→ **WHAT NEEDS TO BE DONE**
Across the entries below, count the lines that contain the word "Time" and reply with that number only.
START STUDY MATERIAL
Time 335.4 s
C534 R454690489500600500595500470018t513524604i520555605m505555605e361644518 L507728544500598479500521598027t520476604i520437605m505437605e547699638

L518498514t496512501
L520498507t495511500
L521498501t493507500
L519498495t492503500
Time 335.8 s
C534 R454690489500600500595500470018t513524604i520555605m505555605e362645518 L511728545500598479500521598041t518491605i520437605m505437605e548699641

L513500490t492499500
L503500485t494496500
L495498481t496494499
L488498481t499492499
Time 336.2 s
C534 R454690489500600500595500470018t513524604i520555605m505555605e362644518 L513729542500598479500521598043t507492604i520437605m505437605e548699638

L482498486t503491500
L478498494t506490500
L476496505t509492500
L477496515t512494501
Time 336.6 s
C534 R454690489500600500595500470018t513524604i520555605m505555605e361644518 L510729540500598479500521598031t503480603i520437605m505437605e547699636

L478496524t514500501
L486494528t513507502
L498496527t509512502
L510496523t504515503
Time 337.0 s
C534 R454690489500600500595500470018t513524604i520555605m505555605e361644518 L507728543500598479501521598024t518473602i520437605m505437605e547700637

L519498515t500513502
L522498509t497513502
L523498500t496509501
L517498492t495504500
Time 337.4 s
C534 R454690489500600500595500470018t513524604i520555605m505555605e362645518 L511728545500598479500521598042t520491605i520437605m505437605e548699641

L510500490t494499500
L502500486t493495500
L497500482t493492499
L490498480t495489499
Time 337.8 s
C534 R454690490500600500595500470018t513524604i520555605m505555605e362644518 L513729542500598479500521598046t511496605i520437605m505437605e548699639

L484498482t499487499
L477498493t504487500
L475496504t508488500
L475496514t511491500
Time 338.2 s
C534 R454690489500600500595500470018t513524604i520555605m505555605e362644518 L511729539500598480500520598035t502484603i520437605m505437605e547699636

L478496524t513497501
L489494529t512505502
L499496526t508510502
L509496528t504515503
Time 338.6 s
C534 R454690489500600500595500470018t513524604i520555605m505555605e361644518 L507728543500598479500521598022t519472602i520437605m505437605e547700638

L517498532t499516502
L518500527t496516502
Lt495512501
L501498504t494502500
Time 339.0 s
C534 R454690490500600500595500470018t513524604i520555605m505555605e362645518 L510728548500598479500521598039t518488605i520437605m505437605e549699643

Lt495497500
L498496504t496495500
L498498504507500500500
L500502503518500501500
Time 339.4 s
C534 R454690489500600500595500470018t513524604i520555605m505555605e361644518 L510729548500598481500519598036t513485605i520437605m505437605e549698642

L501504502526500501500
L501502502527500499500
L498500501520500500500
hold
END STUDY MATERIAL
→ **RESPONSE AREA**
11